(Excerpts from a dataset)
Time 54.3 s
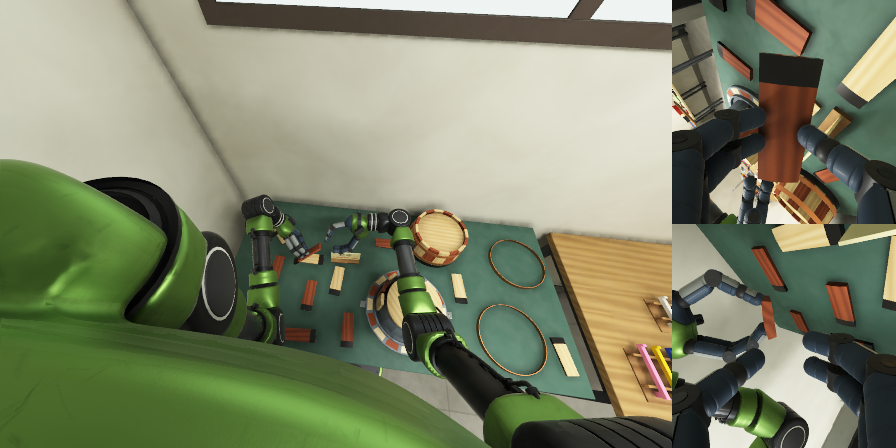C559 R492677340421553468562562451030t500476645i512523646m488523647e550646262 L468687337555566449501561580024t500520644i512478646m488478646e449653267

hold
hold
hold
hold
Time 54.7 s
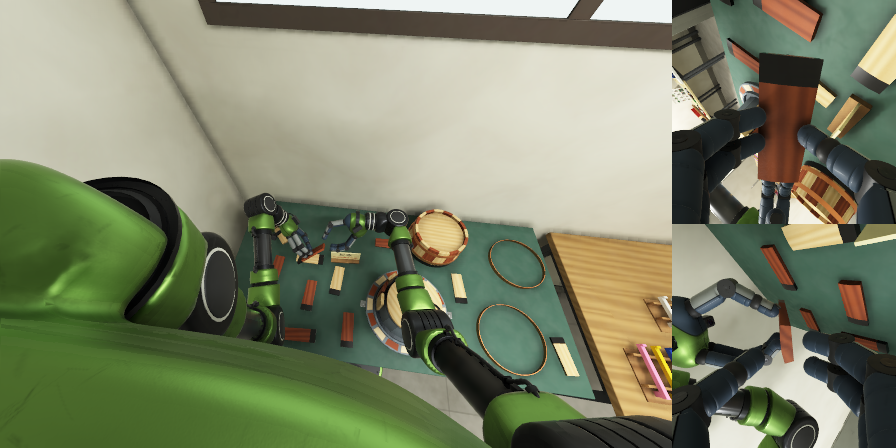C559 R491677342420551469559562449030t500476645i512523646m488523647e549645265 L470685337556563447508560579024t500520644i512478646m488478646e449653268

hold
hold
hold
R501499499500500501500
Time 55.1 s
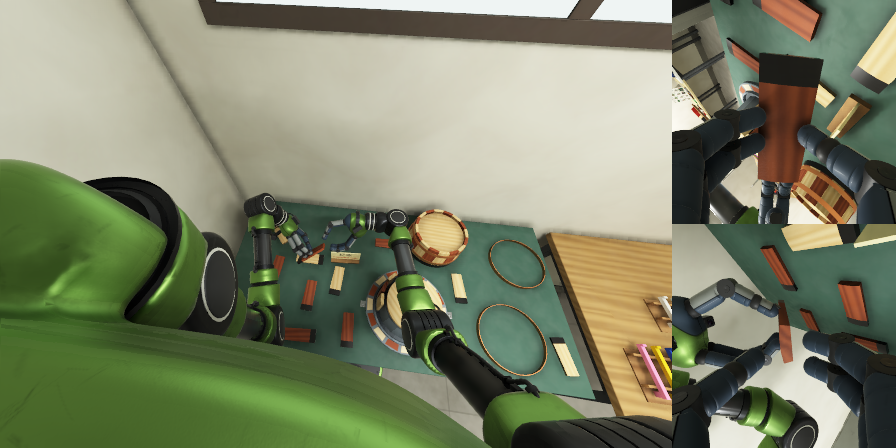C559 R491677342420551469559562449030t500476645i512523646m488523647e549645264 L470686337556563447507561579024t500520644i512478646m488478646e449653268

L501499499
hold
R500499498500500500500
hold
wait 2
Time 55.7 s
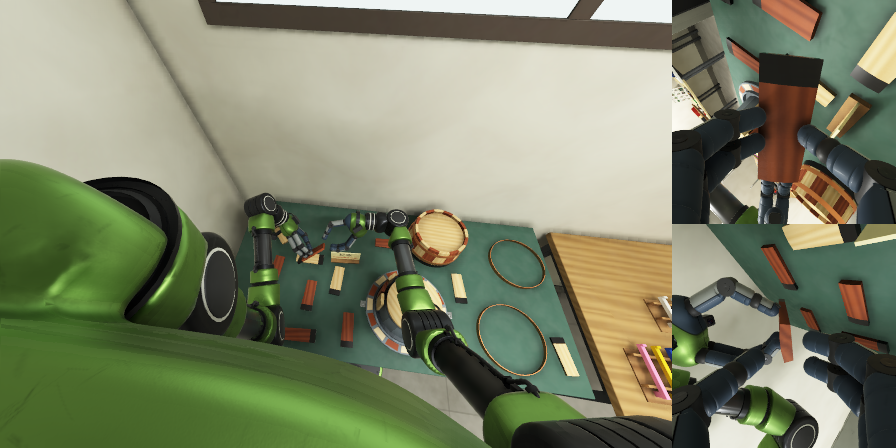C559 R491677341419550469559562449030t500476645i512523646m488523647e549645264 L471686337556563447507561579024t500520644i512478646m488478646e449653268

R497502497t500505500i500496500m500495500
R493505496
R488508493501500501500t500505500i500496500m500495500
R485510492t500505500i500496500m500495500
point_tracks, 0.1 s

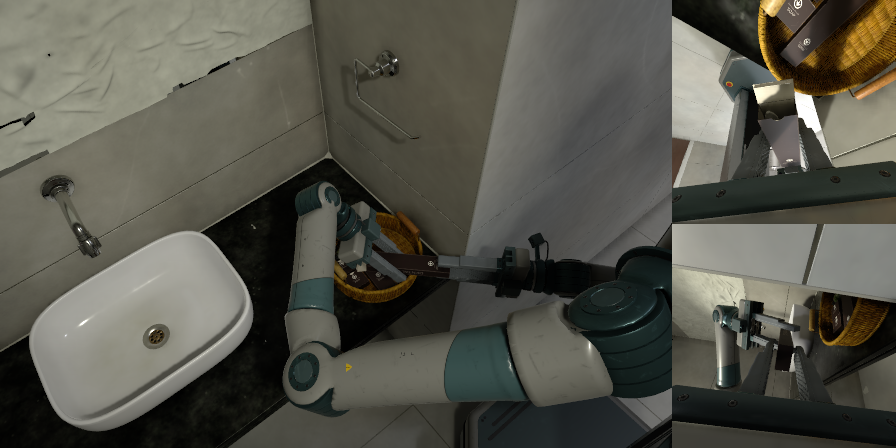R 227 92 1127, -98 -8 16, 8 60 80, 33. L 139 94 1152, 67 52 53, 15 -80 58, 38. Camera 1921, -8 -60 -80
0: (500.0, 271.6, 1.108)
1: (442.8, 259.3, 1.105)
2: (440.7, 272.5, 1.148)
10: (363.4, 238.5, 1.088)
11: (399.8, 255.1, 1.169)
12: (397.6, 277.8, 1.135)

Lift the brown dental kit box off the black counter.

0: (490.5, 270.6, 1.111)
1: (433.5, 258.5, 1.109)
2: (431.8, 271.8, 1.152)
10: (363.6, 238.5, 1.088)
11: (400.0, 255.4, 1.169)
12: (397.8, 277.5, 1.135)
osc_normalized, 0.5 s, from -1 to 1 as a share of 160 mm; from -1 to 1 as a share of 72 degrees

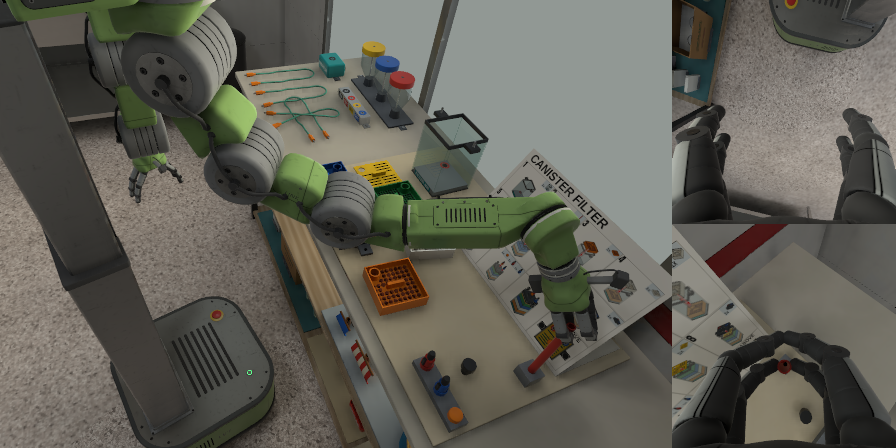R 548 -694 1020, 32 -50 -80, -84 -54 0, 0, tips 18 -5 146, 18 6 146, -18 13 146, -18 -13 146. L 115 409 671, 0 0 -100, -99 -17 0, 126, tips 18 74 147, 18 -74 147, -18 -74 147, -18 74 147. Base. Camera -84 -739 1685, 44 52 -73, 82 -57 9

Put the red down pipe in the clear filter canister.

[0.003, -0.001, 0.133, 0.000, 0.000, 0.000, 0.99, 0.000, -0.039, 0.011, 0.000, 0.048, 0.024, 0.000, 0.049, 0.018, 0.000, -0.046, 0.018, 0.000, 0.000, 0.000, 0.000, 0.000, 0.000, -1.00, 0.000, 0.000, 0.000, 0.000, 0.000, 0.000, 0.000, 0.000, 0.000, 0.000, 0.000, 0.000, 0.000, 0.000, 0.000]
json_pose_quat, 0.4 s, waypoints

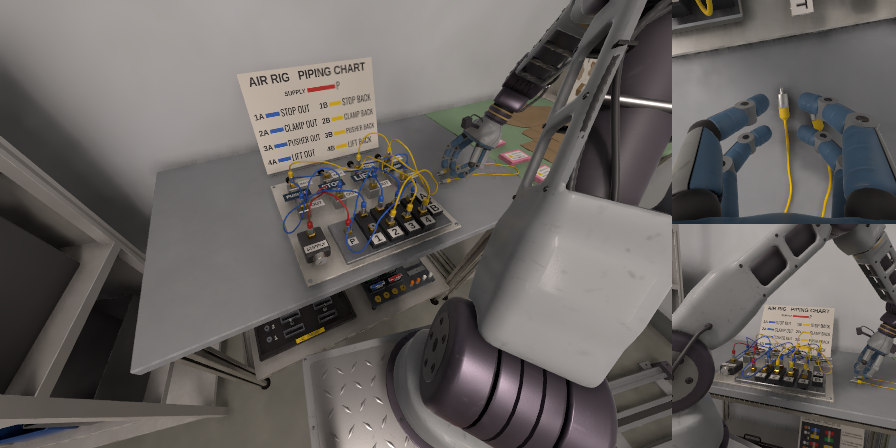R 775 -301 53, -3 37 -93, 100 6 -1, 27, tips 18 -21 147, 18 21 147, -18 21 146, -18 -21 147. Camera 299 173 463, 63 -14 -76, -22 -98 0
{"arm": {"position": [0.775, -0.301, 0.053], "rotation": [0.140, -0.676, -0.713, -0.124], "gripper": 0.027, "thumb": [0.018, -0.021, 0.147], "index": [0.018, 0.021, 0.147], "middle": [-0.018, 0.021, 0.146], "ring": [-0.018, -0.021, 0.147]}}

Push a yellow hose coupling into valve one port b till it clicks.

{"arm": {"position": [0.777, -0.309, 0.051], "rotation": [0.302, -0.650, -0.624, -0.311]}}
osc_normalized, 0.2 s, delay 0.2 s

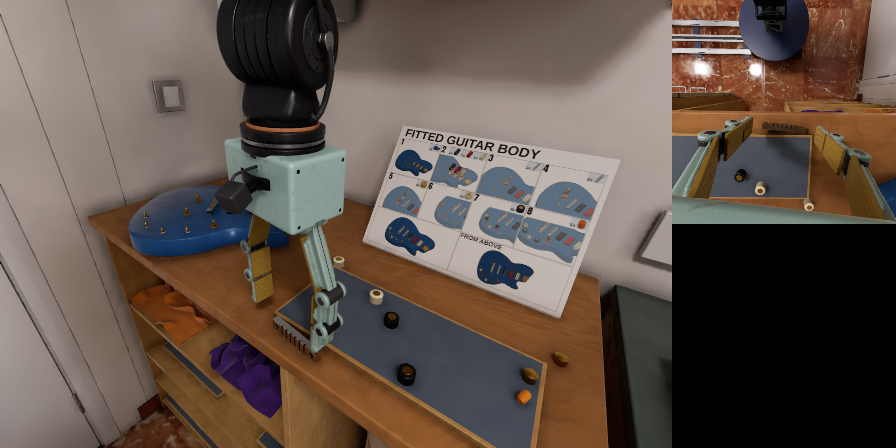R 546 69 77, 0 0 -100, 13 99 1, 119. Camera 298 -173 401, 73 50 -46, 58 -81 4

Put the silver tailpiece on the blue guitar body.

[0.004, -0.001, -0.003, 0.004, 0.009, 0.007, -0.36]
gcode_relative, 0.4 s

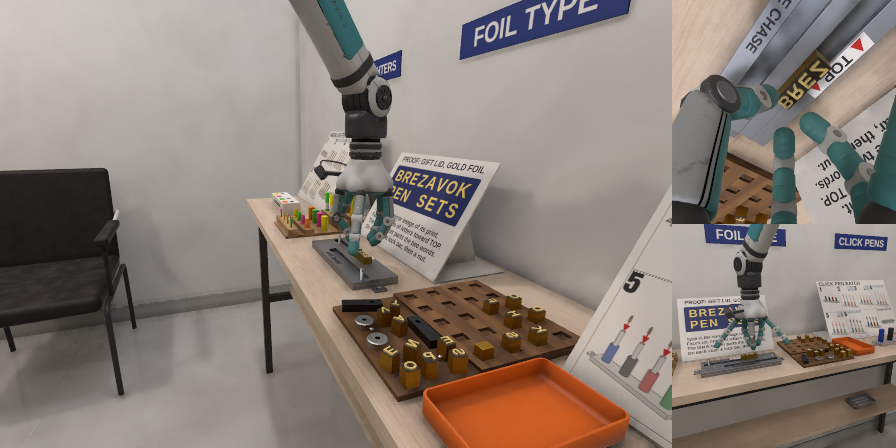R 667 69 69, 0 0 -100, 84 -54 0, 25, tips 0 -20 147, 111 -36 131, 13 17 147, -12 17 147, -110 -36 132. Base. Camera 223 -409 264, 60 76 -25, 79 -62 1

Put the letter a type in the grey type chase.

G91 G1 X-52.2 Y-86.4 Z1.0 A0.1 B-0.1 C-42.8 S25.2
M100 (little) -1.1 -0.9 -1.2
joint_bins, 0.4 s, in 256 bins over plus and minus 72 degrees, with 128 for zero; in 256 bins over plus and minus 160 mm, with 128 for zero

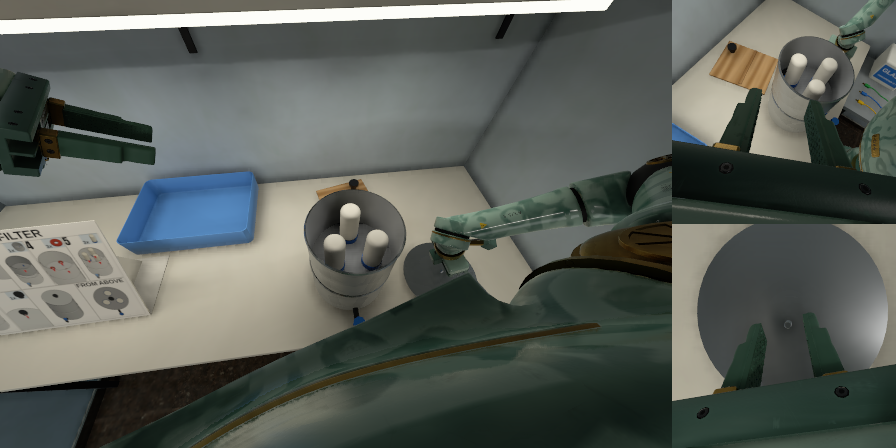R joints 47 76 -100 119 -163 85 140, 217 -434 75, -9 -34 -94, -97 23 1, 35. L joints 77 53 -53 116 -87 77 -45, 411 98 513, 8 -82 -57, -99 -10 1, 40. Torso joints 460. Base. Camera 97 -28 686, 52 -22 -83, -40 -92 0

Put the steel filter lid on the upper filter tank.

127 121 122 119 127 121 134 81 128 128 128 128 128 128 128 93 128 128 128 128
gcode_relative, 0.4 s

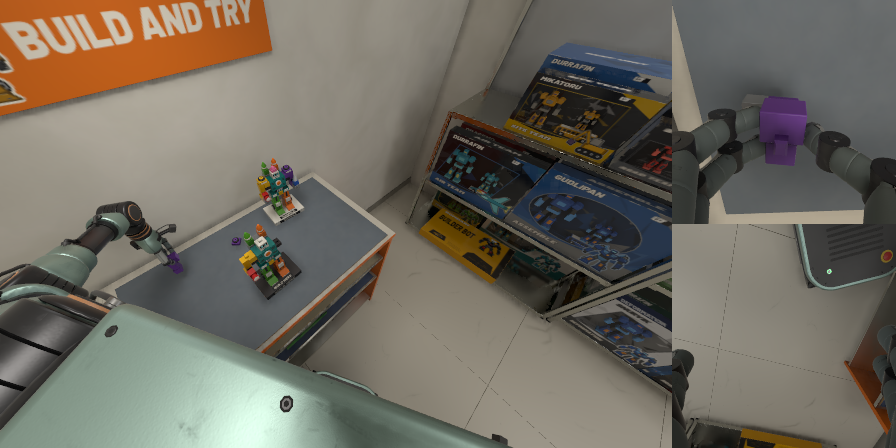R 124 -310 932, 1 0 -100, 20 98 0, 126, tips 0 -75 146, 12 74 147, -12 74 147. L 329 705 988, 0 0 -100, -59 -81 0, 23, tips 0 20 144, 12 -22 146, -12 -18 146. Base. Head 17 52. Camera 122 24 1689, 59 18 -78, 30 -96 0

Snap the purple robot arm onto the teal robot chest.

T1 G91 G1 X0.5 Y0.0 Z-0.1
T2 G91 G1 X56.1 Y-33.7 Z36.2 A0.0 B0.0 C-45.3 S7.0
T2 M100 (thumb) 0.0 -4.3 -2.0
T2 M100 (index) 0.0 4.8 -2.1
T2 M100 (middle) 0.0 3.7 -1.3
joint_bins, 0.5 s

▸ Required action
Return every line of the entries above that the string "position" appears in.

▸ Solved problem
{"arm": {"position": [0.775, -0.301, 0.053], "rotation": [0.140, -0.676, -0.713, -0.124], "gripper": 0.027, "thumb": [0.018, -0.021, 0.147], "index": [0.018, 0.021, 0.147], "middle": [-0.018, 0.021, 0.146], "ring": [-0.018, -0.021, 0.147]}}
{"arm": {"position": [0.777, -0.309, 0.051], "rotation": [0.302, -0.650, -0.624, -0.311]}}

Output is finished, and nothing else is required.